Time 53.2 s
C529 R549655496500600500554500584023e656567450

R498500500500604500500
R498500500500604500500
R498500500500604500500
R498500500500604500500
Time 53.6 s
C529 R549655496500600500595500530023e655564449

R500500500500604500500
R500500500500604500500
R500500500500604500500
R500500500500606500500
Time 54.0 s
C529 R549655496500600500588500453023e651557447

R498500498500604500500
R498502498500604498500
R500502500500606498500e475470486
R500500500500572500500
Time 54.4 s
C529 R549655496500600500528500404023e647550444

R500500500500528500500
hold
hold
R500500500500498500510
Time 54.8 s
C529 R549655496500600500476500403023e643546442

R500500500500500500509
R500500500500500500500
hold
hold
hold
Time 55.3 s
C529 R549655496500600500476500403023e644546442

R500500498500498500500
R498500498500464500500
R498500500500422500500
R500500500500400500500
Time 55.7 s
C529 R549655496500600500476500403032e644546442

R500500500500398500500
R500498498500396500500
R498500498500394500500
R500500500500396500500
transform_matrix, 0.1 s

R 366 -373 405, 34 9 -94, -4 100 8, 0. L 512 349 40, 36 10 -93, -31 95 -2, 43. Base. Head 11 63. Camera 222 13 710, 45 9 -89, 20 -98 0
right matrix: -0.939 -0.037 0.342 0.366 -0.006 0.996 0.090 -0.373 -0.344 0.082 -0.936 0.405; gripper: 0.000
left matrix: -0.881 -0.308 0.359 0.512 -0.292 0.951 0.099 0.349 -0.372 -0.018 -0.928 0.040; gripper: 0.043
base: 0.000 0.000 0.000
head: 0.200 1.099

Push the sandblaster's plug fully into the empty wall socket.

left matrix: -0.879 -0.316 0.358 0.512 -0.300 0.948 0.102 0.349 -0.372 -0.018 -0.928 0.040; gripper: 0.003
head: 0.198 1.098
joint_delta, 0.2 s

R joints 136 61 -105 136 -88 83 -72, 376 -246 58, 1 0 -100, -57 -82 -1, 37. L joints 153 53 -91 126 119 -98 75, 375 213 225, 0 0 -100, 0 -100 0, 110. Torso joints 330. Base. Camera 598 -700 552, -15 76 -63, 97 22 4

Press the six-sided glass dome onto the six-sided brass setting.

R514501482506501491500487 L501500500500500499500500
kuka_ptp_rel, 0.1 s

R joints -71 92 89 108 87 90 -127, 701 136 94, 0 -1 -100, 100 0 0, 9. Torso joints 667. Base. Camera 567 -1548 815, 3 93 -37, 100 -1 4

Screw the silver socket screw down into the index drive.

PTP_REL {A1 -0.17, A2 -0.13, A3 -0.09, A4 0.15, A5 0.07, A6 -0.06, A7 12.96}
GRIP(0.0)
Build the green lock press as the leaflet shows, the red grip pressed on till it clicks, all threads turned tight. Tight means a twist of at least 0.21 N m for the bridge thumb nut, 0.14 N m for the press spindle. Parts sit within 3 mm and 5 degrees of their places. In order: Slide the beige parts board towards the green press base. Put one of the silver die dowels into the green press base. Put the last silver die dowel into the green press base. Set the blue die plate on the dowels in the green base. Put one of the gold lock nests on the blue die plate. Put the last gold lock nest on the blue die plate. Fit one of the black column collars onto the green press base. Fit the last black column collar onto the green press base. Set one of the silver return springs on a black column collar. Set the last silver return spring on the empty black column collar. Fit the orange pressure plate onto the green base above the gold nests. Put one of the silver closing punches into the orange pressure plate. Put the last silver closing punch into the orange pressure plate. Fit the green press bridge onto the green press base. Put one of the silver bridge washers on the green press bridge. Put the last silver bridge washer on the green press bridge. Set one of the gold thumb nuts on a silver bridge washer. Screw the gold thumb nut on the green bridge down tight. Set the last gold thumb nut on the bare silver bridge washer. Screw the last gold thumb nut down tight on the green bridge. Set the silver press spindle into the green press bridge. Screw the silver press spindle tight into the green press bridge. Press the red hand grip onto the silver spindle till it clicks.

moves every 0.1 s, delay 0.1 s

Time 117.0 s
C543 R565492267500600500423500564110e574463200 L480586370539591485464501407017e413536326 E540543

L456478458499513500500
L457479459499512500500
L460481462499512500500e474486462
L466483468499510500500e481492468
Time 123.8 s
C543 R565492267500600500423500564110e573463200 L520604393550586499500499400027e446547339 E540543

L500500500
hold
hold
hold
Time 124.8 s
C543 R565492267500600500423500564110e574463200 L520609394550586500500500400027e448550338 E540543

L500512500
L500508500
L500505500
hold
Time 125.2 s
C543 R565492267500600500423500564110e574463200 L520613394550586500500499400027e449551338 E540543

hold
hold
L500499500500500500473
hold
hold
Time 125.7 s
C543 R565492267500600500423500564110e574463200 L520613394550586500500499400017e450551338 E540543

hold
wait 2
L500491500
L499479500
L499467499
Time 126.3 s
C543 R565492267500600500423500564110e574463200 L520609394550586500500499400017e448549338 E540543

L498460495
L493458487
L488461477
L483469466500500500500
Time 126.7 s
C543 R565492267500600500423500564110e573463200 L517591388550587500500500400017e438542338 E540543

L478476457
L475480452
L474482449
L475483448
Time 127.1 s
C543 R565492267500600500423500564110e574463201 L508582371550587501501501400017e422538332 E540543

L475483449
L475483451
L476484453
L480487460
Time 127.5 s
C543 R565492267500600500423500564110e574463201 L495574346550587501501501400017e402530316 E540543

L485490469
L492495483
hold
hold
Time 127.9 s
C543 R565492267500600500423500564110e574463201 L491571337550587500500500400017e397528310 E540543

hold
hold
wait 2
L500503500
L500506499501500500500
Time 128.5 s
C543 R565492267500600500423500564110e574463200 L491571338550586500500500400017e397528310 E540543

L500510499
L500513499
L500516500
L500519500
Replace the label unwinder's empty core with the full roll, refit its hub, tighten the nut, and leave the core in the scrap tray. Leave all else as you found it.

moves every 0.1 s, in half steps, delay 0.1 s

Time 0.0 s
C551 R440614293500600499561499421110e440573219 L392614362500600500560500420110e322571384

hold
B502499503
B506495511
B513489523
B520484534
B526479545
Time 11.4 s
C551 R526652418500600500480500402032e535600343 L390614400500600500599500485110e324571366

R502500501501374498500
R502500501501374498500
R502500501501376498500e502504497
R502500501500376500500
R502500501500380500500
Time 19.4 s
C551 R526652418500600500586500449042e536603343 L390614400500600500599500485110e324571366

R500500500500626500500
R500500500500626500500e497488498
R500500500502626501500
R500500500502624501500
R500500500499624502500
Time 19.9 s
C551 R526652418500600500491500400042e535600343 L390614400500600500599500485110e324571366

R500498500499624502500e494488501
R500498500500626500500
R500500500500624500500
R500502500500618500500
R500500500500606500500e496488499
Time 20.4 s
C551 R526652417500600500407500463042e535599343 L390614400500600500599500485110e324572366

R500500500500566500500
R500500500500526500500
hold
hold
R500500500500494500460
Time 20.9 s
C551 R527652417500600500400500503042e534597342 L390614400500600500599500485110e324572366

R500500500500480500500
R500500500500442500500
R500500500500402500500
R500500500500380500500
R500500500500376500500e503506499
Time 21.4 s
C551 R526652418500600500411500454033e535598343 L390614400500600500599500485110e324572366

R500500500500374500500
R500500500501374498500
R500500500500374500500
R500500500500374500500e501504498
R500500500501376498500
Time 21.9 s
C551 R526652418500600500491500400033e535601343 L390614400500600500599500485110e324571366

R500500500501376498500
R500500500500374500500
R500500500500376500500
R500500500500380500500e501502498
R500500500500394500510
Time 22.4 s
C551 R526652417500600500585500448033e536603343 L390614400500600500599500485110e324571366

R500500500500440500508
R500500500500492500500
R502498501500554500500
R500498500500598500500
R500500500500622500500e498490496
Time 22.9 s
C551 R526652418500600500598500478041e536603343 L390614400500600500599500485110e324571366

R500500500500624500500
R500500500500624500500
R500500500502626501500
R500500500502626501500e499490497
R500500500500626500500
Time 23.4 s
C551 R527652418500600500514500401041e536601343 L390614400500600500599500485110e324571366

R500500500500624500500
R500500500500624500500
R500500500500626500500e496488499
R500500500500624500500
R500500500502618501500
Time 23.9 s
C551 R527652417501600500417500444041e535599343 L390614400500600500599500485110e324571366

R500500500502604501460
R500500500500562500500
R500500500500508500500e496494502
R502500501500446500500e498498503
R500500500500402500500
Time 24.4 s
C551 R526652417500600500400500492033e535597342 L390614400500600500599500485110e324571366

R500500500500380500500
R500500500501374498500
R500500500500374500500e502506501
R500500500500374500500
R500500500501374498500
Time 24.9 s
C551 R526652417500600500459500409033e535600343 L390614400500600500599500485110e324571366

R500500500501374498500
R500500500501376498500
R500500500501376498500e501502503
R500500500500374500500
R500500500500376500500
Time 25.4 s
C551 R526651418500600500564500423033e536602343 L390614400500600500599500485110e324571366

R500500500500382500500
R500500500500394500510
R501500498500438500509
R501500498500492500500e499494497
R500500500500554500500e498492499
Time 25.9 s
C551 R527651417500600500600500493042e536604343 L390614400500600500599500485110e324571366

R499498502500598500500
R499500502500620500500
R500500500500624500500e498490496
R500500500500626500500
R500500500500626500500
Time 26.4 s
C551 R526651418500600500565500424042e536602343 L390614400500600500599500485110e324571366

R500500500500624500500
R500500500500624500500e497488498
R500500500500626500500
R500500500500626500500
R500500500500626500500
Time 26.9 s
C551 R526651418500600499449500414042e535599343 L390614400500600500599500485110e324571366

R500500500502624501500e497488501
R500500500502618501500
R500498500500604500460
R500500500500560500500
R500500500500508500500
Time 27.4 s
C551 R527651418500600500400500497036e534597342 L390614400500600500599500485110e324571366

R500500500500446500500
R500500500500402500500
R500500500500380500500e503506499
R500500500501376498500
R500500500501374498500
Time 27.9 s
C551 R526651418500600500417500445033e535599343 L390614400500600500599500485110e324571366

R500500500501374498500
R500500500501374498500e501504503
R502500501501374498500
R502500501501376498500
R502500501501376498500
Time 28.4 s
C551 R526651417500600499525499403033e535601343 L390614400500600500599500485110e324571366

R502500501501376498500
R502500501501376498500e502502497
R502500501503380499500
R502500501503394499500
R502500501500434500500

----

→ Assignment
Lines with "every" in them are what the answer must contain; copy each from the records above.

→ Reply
moves every 0.1 s, delay 0.1 s
moves every 0.1 s, in half steps, delay 0.1 s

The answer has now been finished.